Due to its poor affinity for acid gases, Cr₂O₃ exhibits excellent resistance to sulfur poisoning. Ordo´n˜ez et al. prepared different bulk metal oxides (Cr₂O₃, Co₃O₄, Mn₂O₃, NiO, and CuO) and investigated their catalytic stability for CMC in the presence of SO₂. It was found that Cr₂O₃ exhibited highly sulfur-tolerant, whereas the other materials were deactivated rapidly, even if Co₃O₄ and Mn₂O₃ were more active than Cr₂O₃ for CMC in the absence of sulfur species. Characterization results illustrated that the excellent stability was caused by the low affinity of Cr₂O₃ to acid gases (as SO₂); thus, sulfates would not form on the surface of the catalyst to occupy the active sites (Ordóñez et al., 2008).

3.4.4 Mechanisms

There is still controversy about the mechanism of CMC on Cr₂O₃. Huang et al. synthesized a homogeneous ZnCr₂O₄ oxides by the ethylene glycol-mediated solvothermal method. Cr³⁺ and Cr⁶⁺ coexisted in ZnCr₂O₄, in which Cr⁶⁺ probably caused the presence of interstitial oxygen species in the structure. The authors believed that the reaction pathway of CMC over the ZnCr₂O₄ catalyst was consistent with the L–H mechanism under low temperature, in which the interstitial oxygen was involved to the methane combustion. However, the mechanism has not been experimentally verified (Huang et al., 2019).

On the contrary, Zhu et al. applied the co-current co-precipitation method to prepare a series of Sn–Cr binary oxide catalysts among which the oxide with a Cr/Sn atomic ratio of 3 : 7 showed excellent catalytic activity due to higher surface areas and high oxidation states of chromium ions. Temperature-programmed ¹⁸O isotope-exchange measurements confirmed that CMC over Sn–Cr binary oxide catalysts occurred via a redox cycle with the chromium ion as the active center, following the MvK mechanism (Zhu et al., 2003).

3.5 Fe₂O₃-based catalysts

3.5.1 Single Fe₂O₃

Fe₂O₃ is an earth-abundant and non-toxic material that has been extensively used to catalyze a wide range of reactions including water gas shift reaction, photocatalytic water splitting, looping combustion, etc. There are four polymorphs of Fe₂O₃, which are Hematite (α-Fe₂O₃), Maghemite (γ-Fe₂O₃), β-Fe₂O₃, and ε-Fe₂O₃. Among which α-Fe₂O₃ is thermodynamically stable and has the corundum(α-Al₂O₃) structure, which is based on a hcp anion packing. γ-Fe₂O₃ is an inverse spinel structure with cation-deficient sites and can be transformed from α-Fe₂O₃ at high temperature. β-Fe₂O₃ andε-Fe₂O₃ have been synthesized only in the laboratory. The former has been obtained by the de-hydroxylation of β-FOOH under high vacuum at 170°C. The structure of ε-Fe₂O₃ is intermediate between those of α-Fe₂O₃ and γ-Fe₂O₃. It can be prepared in various ways and transforms to α-Fe₂O₃ at between 500 and 750°C, apparently according to the method of preparation (Cornell and Schwertmann, 2003).

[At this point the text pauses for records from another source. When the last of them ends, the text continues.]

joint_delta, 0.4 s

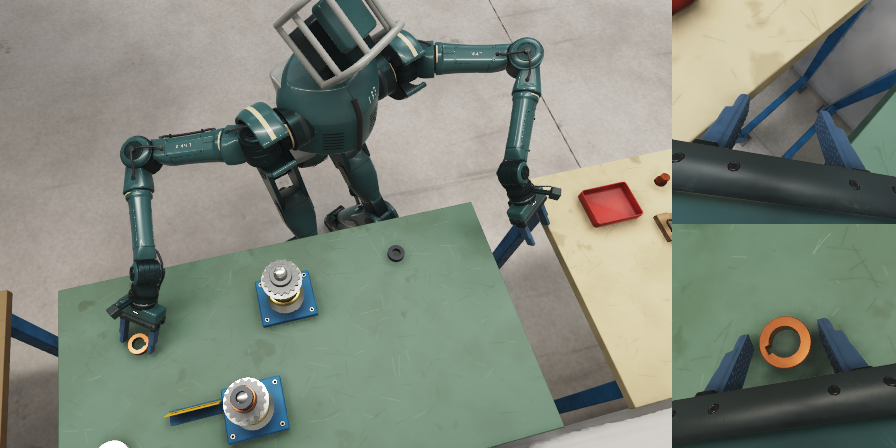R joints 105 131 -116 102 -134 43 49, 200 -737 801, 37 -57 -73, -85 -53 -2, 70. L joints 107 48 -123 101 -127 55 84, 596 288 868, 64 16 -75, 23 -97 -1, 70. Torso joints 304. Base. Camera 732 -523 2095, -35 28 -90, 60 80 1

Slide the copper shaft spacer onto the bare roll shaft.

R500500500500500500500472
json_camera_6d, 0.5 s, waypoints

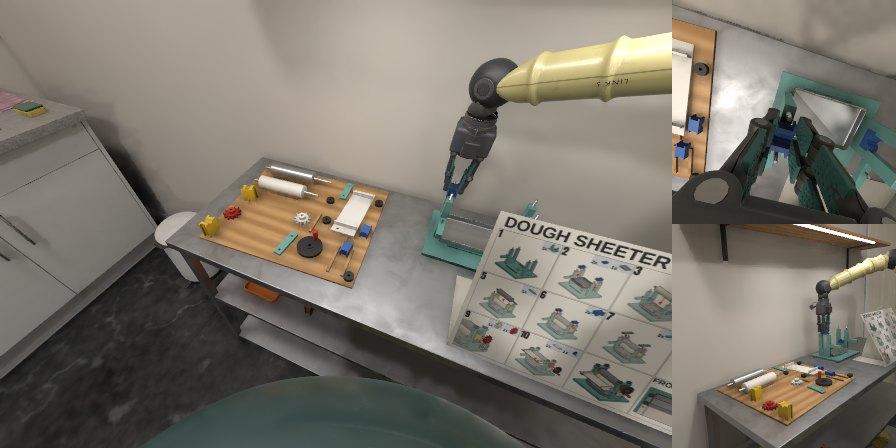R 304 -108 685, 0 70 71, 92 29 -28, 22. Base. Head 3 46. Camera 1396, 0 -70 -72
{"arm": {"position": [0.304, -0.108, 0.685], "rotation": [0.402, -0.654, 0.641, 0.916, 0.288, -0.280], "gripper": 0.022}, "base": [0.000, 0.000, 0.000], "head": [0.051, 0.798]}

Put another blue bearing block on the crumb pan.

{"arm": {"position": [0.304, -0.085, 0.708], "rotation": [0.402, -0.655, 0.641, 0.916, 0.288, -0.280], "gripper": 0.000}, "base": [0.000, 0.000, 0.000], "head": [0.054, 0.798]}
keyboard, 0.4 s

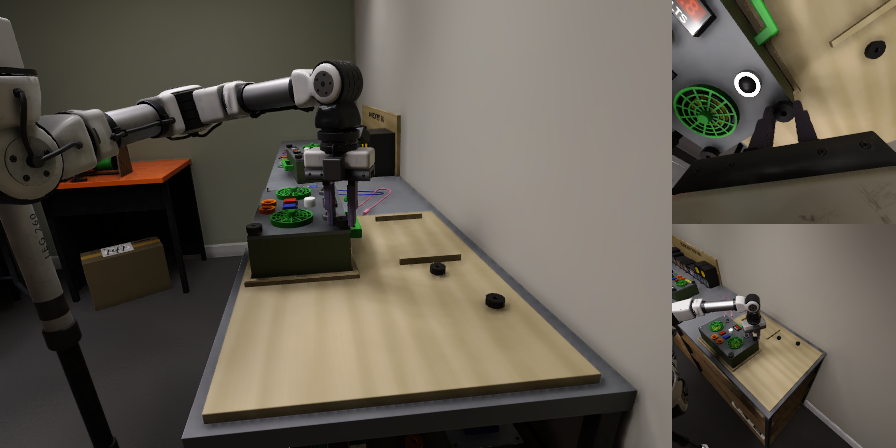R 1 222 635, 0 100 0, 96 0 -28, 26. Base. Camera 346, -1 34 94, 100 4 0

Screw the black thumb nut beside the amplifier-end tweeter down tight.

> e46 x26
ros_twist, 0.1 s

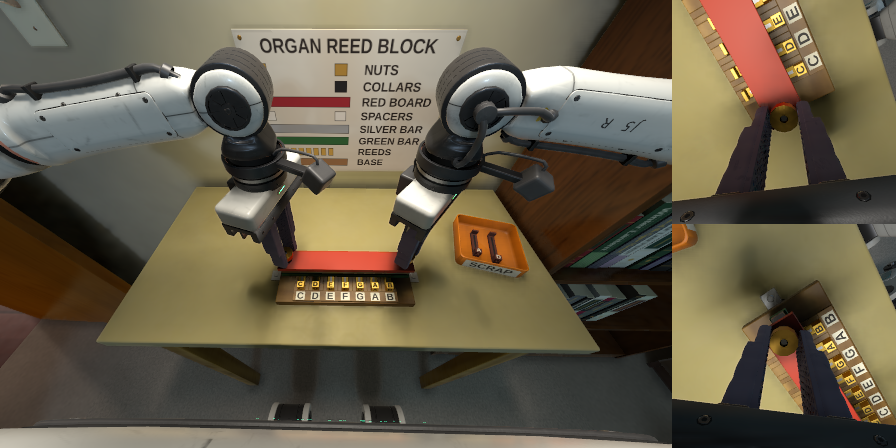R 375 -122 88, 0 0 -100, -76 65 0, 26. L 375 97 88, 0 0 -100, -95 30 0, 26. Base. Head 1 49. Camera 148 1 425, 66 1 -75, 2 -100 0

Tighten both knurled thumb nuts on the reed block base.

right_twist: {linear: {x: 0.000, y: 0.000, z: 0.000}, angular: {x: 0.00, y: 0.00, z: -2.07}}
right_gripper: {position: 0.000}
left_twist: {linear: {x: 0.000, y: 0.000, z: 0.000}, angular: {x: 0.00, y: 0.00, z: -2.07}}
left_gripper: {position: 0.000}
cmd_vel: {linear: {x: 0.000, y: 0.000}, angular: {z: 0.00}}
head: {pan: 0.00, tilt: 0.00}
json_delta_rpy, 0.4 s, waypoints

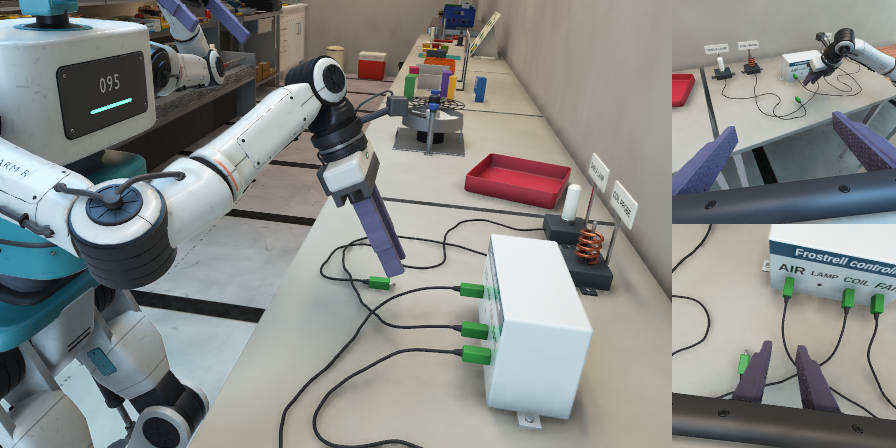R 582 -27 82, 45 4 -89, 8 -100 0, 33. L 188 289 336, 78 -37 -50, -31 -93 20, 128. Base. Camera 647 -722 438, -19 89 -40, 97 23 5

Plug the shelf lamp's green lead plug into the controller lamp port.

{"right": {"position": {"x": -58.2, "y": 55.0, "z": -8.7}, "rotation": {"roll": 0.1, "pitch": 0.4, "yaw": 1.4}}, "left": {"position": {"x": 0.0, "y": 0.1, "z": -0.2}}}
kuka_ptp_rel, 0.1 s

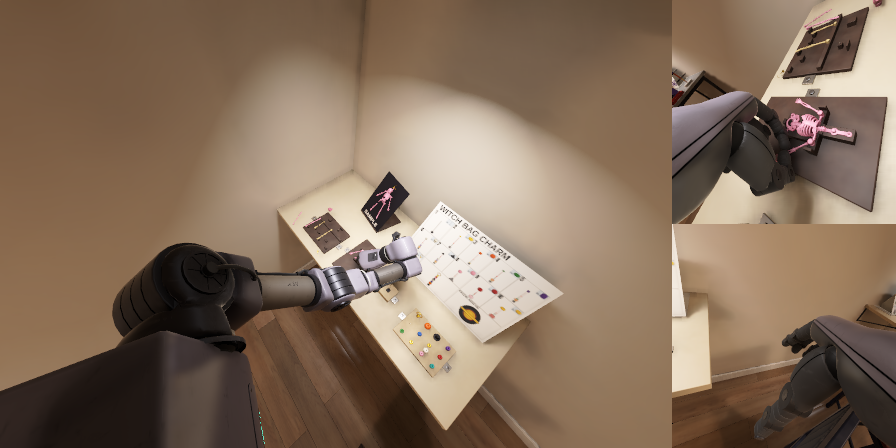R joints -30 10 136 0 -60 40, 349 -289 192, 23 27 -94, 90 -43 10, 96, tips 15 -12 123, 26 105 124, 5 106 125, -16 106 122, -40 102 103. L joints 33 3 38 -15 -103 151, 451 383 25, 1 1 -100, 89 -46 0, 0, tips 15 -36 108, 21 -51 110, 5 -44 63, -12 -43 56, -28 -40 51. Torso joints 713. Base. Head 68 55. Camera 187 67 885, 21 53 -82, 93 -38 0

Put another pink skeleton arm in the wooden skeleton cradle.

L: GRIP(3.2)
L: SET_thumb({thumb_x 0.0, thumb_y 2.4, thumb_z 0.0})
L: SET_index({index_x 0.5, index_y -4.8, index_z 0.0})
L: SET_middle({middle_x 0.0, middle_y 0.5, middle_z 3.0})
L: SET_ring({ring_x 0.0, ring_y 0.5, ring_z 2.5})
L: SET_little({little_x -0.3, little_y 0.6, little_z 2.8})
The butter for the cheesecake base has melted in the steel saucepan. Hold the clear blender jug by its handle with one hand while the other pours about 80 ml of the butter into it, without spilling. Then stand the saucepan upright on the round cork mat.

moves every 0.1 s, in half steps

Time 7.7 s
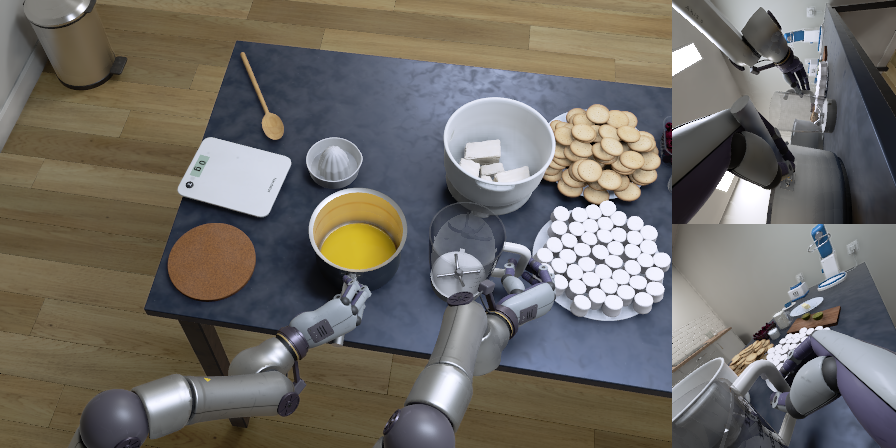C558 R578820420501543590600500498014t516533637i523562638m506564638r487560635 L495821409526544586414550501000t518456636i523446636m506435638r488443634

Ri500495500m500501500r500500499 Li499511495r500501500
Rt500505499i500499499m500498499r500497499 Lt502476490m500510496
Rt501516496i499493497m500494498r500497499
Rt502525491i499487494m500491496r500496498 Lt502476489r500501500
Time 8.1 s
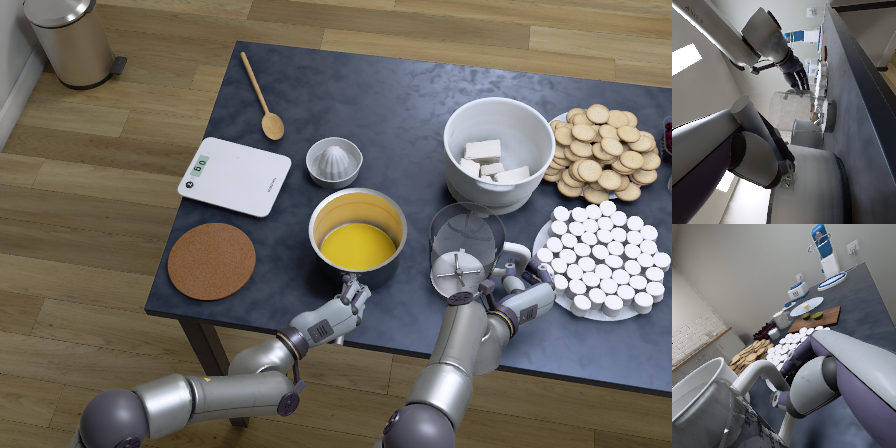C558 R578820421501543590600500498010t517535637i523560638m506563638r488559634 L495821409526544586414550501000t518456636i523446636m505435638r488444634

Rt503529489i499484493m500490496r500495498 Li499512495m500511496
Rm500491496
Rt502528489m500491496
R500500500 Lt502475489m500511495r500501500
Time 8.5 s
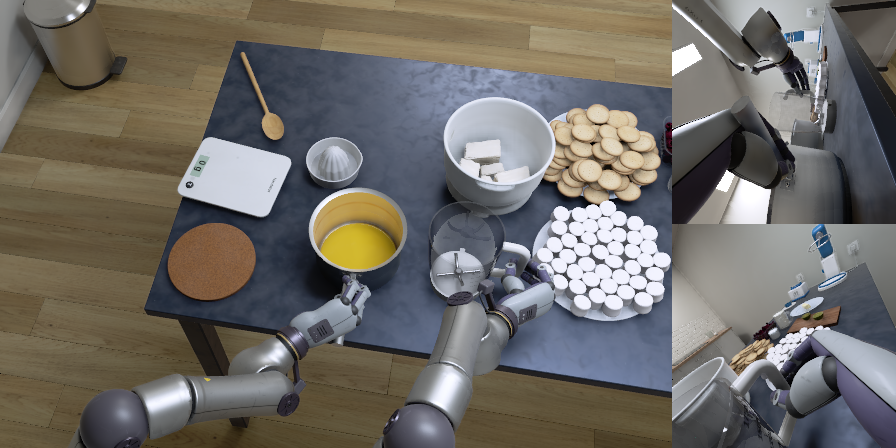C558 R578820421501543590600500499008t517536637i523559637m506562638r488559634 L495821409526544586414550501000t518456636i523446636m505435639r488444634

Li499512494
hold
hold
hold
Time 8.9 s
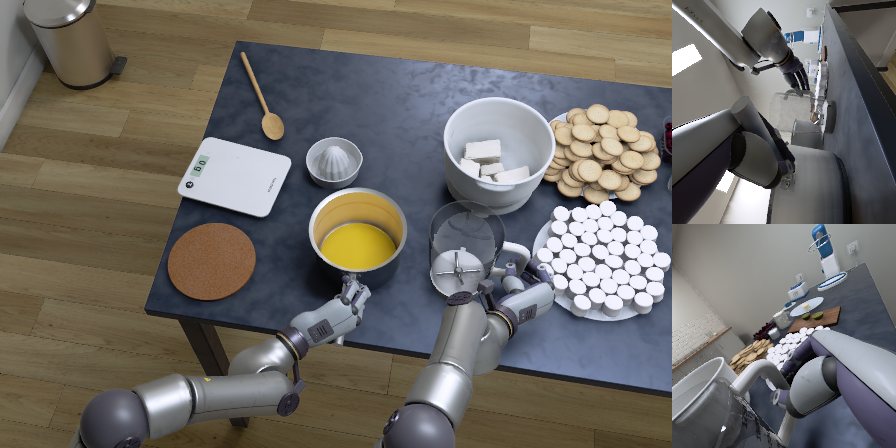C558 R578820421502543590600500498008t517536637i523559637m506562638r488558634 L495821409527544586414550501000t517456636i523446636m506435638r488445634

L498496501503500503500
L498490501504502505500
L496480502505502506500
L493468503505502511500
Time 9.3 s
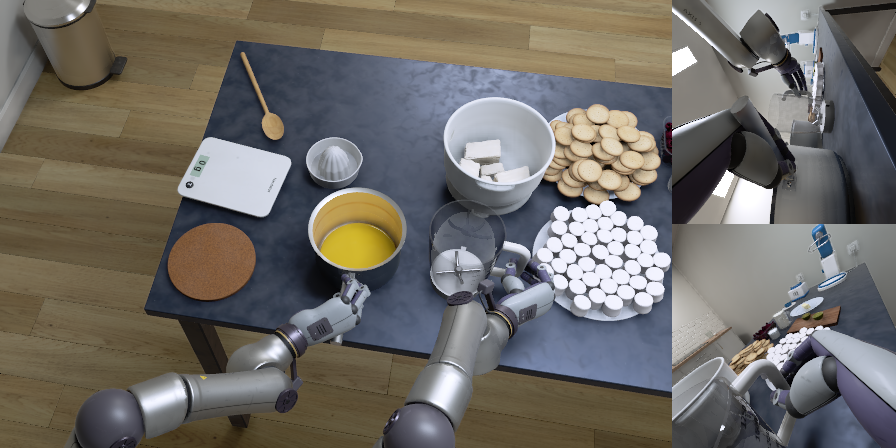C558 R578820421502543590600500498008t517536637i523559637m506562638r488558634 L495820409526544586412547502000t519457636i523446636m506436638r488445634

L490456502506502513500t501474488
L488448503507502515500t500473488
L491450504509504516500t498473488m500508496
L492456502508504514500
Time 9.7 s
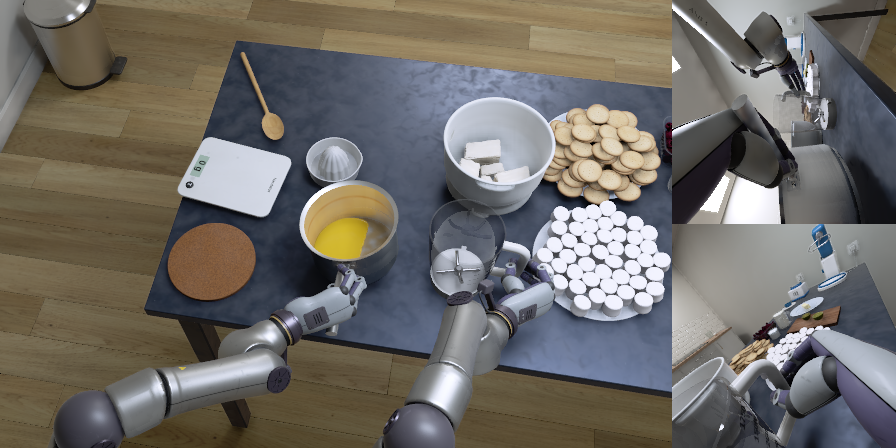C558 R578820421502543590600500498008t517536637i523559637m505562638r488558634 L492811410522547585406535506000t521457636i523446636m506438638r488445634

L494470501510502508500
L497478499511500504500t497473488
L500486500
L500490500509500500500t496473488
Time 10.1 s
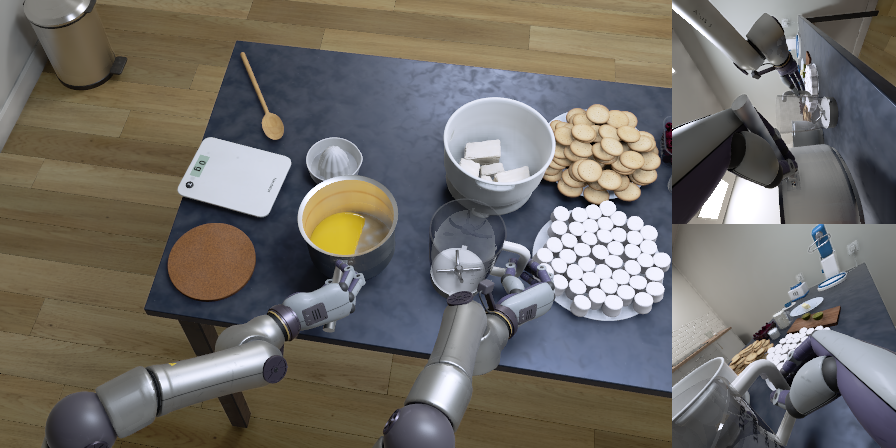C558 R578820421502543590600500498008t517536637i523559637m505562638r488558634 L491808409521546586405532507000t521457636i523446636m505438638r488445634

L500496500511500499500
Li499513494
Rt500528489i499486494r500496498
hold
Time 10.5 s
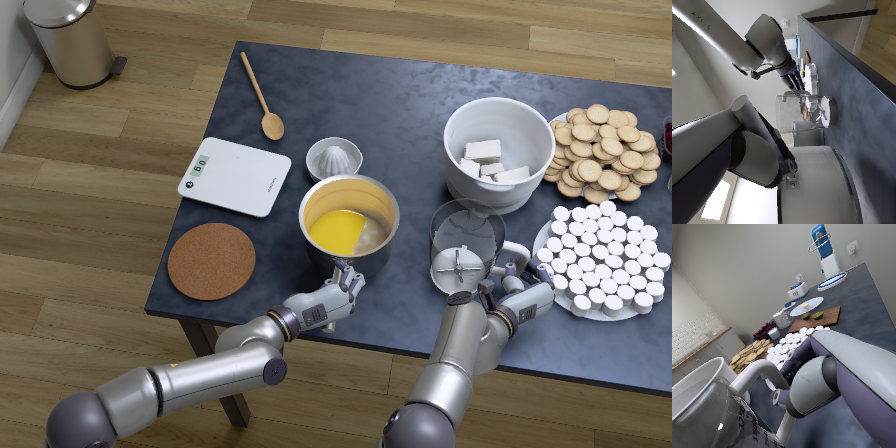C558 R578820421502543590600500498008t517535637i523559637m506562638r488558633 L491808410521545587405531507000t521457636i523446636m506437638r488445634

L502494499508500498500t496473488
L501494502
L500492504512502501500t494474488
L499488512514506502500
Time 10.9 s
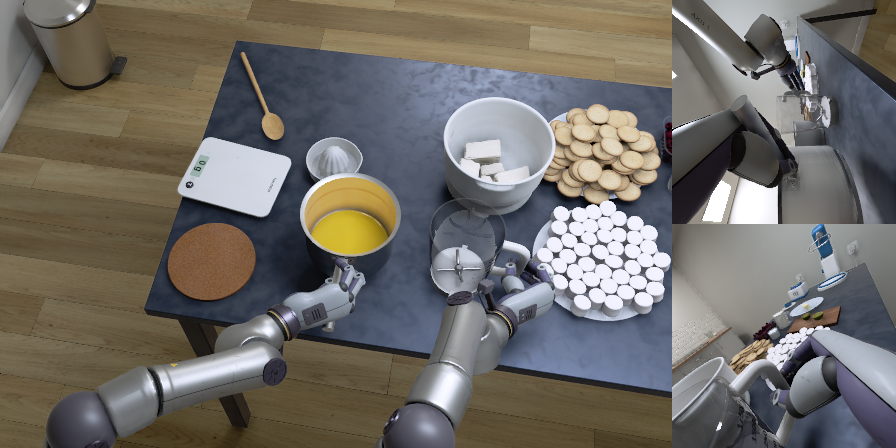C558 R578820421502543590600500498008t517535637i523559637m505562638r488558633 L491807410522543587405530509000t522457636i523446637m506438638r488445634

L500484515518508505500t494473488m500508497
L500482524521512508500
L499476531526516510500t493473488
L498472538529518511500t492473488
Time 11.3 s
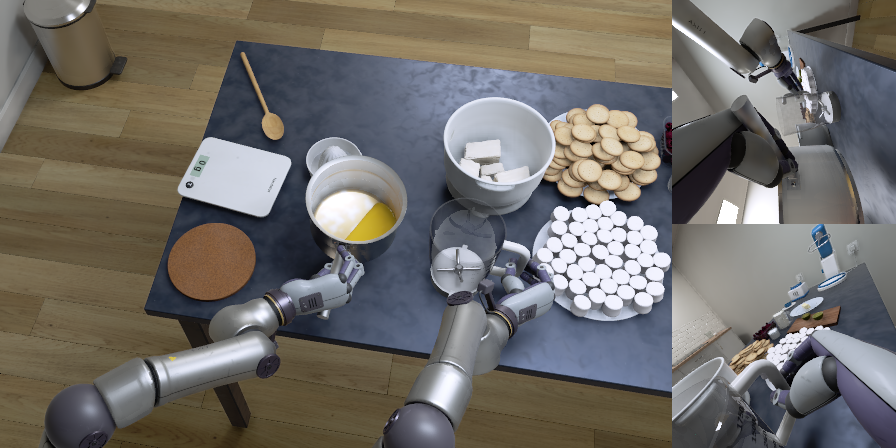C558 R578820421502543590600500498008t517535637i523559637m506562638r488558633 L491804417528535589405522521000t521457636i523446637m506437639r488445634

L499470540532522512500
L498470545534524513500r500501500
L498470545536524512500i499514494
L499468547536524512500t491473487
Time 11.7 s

Among the few researches dealing with the use of Fe₂O₃ in CMC, α-Fe₂O₃ was the dominant catalytic active phase, and preparation method affects its catalytic performance greatly. Barbosa et al. synthesized bulk α-Fe₂O₃ by precipitation (α-Fe₂O₃-p) and the citrate method (α-Fe₂O₃-c), finding that the preparation method strongly influences both the initial activity of the catalyst and its stability under reaction conditions (Barbosa et al., 2001). The α-Fe₂O₃-p catalyst presented higher surface areas, in correlation with greater initial activity and lower light-off temperatures than that of the α-Fe₂O₃-c catalyst. Although all catalysts undergo sintering at the high operation temperature with the loss of active sites, the α-Fe₂O₃-p catalyst exhibited less sintering and better stability. On this basis, Paredes et al. prepared α-Fe₂O₃ base catalysts via the acid dissolution-alkaline precipitation method using red mud as a raw material, an aluminum industrial waste formed by α-Fe₂O₃, Ti, Al, Ca, and Na, and compared the CMC performance and reaction mechanism with unprocessed red mud, and massive α-Fe₂O₃ synthesized by the precipitation method (α-Fe₂O₃-c mentioned above) (Paredes et al., 2004). For the combustion of 2000 ppm V CH₄ in air, the α-Fe₂O₃-c exhibits the best activity (T₅₀ = 461°C), and the activity of processed red mud (T₅₀ = 530°C) is much higher than that of unprocessed red mud (T₅₀>650°C) because after treatment the component of Na and Ca, which can hinder the catalyst activity decreases. Moreover, when conversion per Fe content in the catalyst is considered, the difference between α-Fe₂O₃-c and processed red mud catalysts is much smaller at low conversions. This would indicate that the other constituents of red mud have little or no effect on the catalyst activity. As for the mechanism, the CH₄-TPD experiments (100–600°C) suggested that very little CH₄ is adsorbed, the reticular oxygen of the catalyst being enough for its complete oxidation.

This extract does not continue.